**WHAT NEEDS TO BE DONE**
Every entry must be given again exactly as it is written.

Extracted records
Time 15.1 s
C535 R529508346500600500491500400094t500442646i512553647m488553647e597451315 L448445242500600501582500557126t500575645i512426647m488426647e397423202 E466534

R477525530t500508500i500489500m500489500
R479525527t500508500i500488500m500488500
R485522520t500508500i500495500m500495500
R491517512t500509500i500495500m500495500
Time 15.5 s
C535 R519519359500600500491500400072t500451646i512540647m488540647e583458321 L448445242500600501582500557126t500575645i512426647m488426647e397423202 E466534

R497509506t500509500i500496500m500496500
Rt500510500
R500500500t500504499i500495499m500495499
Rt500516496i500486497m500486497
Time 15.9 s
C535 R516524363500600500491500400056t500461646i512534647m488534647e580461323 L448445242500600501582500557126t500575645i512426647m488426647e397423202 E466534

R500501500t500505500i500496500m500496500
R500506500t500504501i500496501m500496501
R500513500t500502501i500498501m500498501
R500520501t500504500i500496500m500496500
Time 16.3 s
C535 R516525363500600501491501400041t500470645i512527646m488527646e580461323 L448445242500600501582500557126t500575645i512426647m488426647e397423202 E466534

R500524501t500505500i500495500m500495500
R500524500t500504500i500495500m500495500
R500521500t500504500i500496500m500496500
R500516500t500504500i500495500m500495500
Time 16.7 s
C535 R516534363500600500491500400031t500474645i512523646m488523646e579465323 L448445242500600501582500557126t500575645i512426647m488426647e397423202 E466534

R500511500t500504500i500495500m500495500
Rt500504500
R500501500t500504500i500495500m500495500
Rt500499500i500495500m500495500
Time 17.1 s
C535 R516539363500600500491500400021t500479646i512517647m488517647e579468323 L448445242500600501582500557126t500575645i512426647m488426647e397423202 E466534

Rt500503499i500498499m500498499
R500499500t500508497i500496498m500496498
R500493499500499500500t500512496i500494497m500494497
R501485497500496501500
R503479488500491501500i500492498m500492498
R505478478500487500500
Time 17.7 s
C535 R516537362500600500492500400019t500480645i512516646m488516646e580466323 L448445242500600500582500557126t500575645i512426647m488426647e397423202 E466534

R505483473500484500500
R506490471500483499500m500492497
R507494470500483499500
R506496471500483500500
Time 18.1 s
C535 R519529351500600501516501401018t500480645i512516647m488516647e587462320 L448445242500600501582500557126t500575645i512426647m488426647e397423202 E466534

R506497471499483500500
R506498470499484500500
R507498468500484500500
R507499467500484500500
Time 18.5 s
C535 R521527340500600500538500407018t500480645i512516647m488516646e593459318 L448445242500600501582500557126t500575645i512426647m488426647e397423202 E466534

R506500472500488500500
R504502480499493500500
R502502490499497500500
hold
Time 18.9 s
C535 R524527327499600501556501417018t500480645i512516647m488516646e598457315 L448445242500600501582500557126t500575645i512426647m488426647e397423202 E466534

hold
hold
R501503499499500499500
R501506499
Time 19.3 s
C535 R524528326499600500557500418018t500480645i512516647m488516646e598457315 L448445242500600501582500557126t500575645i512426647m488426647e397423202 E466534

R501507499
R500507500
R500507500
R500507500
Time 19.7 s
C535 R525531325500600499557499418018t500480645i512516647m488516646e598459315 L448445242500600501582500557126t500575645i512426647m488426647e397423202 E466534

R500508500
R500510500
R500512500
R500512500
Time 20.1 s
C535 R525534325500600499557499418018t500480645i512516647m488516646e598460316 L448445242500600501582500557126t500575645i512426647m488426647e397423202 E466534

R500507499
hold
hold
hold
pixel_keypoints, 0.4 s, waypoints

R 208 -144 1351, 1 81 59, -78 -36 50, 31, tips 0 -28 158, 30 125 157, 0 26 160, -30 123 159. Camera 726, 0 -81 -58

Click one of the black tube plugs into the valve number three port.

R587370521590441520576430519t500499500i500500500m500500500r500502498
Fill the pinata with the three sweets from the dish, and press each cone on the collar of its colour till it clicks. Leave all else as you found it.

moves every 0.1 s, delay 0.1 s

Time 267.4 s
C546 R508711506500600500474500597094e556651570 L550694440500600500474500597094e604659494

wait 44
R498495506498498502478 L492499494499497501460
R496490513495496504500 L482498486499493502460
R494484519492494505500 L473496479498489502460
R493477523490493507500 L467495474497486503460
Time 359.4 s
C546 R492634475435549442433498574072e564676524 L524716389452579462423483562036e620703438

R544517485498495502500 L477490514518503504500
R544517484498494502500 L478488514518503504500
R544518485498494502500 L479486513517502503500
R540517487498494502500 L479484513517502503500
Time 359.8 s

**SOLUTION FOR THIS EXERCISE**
Time 15.1 s
C535 R529508346500600500491500400094t500442646i512553647m488553647e597451315 L448445242500600501582500557126t500575645i512426647m488426647e397423202 E466534

R477525530t500508500i500489500m500489500
R479525527t500508500i500488500m500488500
R485522520t500508500i500495500m500495500
R491517512t500509500i500495500m500495500
Time 15.5 s
C535 R519519359500600500491500400072t500451646i512540647m488540647e583458321 L448445242500600501582500557126t500575645i512426647m488426647e397423202 E466534

R497509506t500509500i500496500m500496500
Rt500510500
R500500500t500504499i500495499m500495499
Rt500516496i500486497m500486497
Time 15.9 s
C535 R516524363500600500491500400056t500461646i512534647m488534647e580461323 L448445242500600501582500557126t500575645i512426647m488426647e397423202 E466534

R500501500t500505500i500496500m500496500
R500506500t500504501i500496501m500496501
R500513500t500502501i500498501m500498501
R500520501t500504500i500496500m500496500
Time 16.3 s
C535 R516525363500600501491501400041t500470645i512527646m488527646e580461323 L448445242500600501582500557126t500575645i512426647m488426647e397423202 E466534

R500524501t500505500i500495500m500495500
R500524500t500504500i500495500m500495500
R500521500t500504500i500496500m500496500
R500516500t500504500i500495500m500495500
Time 16.7 s
C535 R516534363500600500491500400031t500474645i512523646m488523646e579465323 L448445242500600501582500557126t500575645i512426647m488426647e397423202 E466534

R500511500t500504500i500495500m500495500
Rt500504500
R500501500t500504500i500495500m500495500
Rt500499500i500495500m500495500
Time 17.1 s
C535 R516539363500600500491500400021t500479646i512517647m488517647e579468323 L448445242500600501582500557126t500575645i512426647m488426647e397423202 E466534

Rt500503499i500498499m500498499
R500499500t500508497i500496498m500496498
R500493499500499500500t500512496i500494497m500494497
R501485497500496501500
R503479488500491501500i500492498m500492498
R505478478500487500500
Time 17.7 s
C535 R516537362500600500492500400019t500480645i512516646m488516646e580466323 L448445242500600500582500557126t500575645i512426647m488426647e397423202 E466534

R505483473500484500500
R506490471500483499500m500492497
R507494470500483499500
R506496471500483500500
Time 18.1 s
C535 R519529351500600501516501401018t500480645i512516647m488516647e587462320 L448445242500600501582500557126t500575645i512426647m488426647e397423202 E466534

R506497471499483500500
R506498470499484500500
R507498468500484500500
R507499467500484500500
Time 18.5 s
C535 R521527340500600500538500407018t500480645i512516647m488516646e593459318 L448445242500600501582500557126t500575645i512426647m488426647e397423202 E466534

R506500472500488500500
R504502480499493500500
R502502490499497500500
hold
Time 18.9 s
C535 R524527327499600501556501417018t500480645i512516647m488516646e598457315 L448445242500600501582500557126t500575645i512426647m488426647e397423202 E466534

hold
hold
R501503499499500499500
R501506499
Time 19.3 s
C535 R524528326499600500557500418018t500480645i512516647m488516646e598457315 L448445242500600501582500557126t500575645i512426647m488426647e397423202 E466534

R501507499
R500507500
R500507500
R500507500
Time 19.7 s
C535 R525531325500600499557499418018t500480645i512516647m488516646e598459315 L448445242500600501582500557126t500575645i512426647m488426647e397423202 E466534

R500508500
R500510500
R500512500
R500512500
Time 20.1 s
C535 R525534325500600499557499418018t500480645i512516647m488516646e598460316 L448445242500600501582500557126t500575645i512426647m488426647e397423202 E466534

R500507499
hold
hold
hold
pixel_keypoints, 0.4 s, waypoints

R 208 -144 1351, 1 81 59, -78 -36 50, 31, tips 0 -28 158, 30 125 157, 0 26 160, -30 123 159. Camera 726, 0 -81 -58

Click one of the black tube plugs into the valve number three port.

R587370521590441520576430519t500499500i500500500m500500500r500502498
Fill the pinata with the three sweets from the dish, and press each cone on the collar of its colour till it clicks. Leave all else as you found it.

moves every 0.1 s, delay 0.1 s

Time 267.4 s
C546 R508711506500600500474500597094e556651570 L550694440500600500474500597094e604659494

wait 44
R498495506498498502478 L492499494499497501460
R496490513495496504500 L482498486499493502460
R494484519492494505500 L473496479498489502460
R493477523490493507500 L467495474497486503460
Time 359.4 s
C546 R492634475435549442433498574072e564676524 L524716389452579462423483562036e620703438

R544517485498495502500 L477490514518503504500
R544517484498494502500 L478488514518503504500
R544518485498494502500 L479486513517502503500
R540517487498494502500 L479484513517502503500
Time 359.8 s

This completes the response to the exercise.